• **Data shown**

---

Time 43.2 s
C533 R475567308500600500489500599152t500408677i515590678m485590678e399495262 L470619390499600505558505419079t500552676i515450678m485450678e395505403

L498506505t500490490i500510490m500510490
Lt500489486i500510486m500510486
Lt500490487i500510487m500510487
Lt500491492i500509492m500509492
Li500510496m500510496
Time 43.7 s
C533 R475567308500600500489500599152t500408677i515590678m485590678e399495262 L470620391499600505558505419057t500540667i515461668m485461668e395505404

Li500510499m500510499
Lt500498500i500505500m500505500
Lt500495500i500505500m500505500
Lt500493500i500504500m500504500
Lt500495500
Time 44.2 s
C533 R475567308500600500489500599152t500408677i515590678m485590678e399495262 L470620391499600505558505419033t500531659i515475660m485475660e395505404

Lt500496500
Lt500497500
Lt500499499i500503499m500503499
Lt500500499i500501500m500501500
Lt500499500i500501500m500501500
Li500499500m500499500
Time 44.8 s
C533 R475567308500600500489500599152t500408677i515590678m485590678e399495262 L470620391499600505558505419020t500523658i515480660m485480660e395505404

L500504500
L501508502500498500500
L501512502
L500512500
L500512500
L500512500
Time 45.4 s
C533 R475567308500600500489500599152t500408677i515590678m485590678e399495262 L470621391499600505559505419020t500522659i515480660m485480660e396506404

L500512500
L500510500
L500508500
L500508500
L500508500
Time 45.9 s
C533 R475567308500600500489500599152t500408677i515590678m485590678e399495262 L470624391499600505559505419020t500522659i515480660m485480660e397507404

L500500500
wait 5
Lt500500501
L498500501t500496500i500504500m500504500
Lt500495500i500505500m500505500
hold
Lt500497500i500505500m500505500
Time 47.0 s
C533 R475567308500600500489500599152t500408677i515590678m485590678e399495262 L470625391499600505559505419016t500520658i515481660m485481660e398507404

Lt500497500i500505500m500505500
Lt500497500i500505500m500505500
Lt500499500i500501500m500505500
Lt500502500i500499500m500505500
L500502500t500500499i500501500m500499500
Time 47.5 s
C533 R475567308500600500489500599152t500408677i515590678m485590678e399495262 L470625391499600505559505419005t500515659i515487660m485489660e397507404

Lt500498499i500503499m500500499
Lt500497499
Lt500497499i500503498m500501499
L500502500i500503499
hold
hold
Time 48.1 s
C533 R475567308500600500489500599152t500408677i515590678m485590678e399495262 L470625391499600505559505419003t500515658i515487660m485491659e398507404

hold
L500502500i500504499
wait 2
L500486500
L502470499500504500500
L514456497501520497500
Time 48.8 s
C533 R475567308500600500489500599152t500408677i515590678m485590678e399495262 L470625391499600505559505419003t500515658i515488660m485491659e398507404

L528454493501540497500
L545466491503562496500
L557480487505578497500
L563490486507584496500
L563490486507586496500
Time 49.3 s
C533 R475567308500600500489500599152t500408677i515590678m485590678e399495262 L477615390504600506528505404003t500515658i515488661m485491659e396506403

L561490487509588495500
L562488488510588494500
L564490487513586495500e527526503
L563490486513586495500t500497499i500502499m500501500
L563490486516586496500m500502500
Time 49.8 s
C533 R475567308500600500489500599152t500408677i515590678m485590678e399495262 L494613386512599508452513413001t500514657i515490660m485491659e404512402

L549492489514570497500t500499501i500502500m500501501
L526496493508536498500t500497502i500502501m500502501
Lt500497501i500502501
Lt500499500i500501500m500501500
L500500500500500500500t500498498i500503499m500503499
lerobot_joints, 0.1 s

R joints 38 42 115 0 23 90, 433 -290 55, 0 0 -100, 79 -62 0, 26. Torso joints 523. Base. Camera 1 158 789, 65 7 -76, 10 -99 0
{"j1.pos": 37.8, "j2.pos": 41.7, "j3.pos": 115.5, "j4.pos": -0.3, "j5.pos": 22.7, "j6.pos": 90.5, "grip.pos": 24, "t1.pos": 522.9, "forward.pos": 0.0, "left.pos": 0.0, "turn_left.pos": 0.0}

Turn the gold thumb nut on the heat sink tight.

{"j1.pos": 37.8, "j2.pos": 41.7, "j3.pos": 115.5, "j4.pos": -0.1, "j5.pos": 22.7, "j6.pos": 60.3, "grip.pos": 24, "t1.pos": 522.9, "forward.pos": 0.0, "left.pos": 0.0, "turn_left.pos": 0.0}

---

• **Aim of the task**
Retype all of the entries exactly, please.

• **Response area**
Time 43.2 s
C533 R475567308500600500489500599152t500408677i515590678m485590678e399495262 L470619390499600505558505419079t500552676i515450678m485450678e395505403

L498506505t500490490i500510490m500510490
Lt500489486i500510486m500510486
Lt500490487i500510487m500510487
Lt500491492i500509492m500509492
Li500510496m500510496
Time 43.7 s
C533 R475567308500600500489500599152t500408677i515590678m485590678e399495262 L470620391499600505558505419057t500540667i515461668m485461668e395505404

Li500510499m500510499
Lt500498500i500505500m500505500
Lt500495500i500505500m500505500
Lt500493500i500504500m500504500
Lt500495500
Time 44.2 s
C533 R475567308500600500489500599152t500408677i515590678m485590678e399495262 L470620391499600505558505419033t500531659i515475660m485475660e395505404

Lt500496500
Lt500497500
Lt500499499i500503499m500503499
Lt500500499i500501500m500501500
Lt500499500i500501500m500501500
Li500499500m500499500
Time 44.8 s
C533 R475567308500600500489500599152t500408677i515590678m485590678e399495262 L470620391499600505558505419020t500523658i515480660m485480660e395505404

L500504500
L501508502500498500500
L501512502
L500512500
L500512500
L500512500
Time 45.4 s
C533 R475567308500600500489500599152t500408677i515590678m485590678e399495262 L470621391499600505559505419020t500522659i515480660m485480660e396506404

L500512500
L500510500
L500508500
L500508500
L500508500
Time 45.9 s
C533 R475567308500600500489500599152t500408677i515590678m485590678e399495262 L470624391499600505559505419020t500522659i515480660m485480660e397507404

L500500500
wait 5
Lt500500501
L498500501t500496500i500504500m500504500
Lt500495500i500505500m500505500
hold
Lt500497500i500505500m500505500
Time 47.0 s
C533 R475567308500600500489500599152t500408677i515590678m485590678e399495262 L470625391499600505559505419016t500520658i515481660m485481660e398507404

Lt500497500i500505500m500505500
Lt500497500i500505500m500505500
Lt500499500i500501500m500505500
Lt500502500i500499500m500505500
L500502500t500500499i500501500m500499500
Time 47.5 s
C533 R475567308500600500489500599152t500408677i515590678m485590678e399495262 L470625391499600505559505419005t500515659i515487660m485489660e397507404

Lt500498499i500503499m500500499
Lt500497499
Lt500497499i500503498m500501499
L500502500i500503499
hold
hold
Time 48.1 s
C533 R475567308500600500489500599152t500408677i515590678m485590678e399495262 L470625391499600505559505419003t500515658i515487660m485491659e398507404

hold
L500502500i500504499
wait 2
L500486500
L502470499500504500500
L514456497501520497500
Time 48.8 s
C533 R475567308500600500489500599152t500408677i515590678m485590678e399495262 L470625391499600505559505419003t500515658i515488660m485491659e398507404

L528454493501540497500
L545466491503562496500
L557480487505578497500
L563490486507584496500
L563490486507586496500
Time 49.3 s
C533 R475567308500600500489500599152t500408677i515590678m485590678e399495262 L477615390504600506528505404003t500515658i515488661m485491659e396506403

L561490487509588495500
L562488488510588494500
L564490487513586495500e527526503
L563490486513586495500t500497499i500502499m500501500
L563490486516586496500m500502500
Time 49.8 s
C533 R475567308500600500489500599152t500408677i515590678m485590678e399495262 L494613386512599508452513413001t500514657i515490660m485491659e404512402

L549492489514570497500t500499501i500502500m500501501
L526496493508536498500t500497502i500502501m500502501
Lt500497501i500502501
Lt500499500i500501500m500501500
L500500500500500500500t500498498i500503499m500503499
lerobot_joints, 0.1 s

R joints 38 42 115 0 23 90, 433 -290 55, 0 0 -100, 79 -62 0, 26. Torso joints 523. Base. Camera 1 158 789, 65 7 -76, 10 -99 0
{"j1.pos": 37.8, "j2.pos": 41.7, "j3.pos": 115.5, "j4.pos": -0.3, "j5.pos": 22.7, "j6.pos": 90.5, "grip.pos": 24, "t1.pos": 522.9, "forward.pos": 0.0, "left.pos": 0.0, "turn_left.pos": 0.0}

Turn the gold thumb nut on the heat sink tight.

{"j1.pos": 37.8, "j2.pos": 41.7, "j3.pos": 115.5, "j4.pos": -0.1, "j5.pos": 22.7, "j6.pos": 60.3, "grip.pos": 24, "t1.pos": 522.9, "forward.pos": 0.0, "left.pos": 0.0, "turn_left.pos": 0.0}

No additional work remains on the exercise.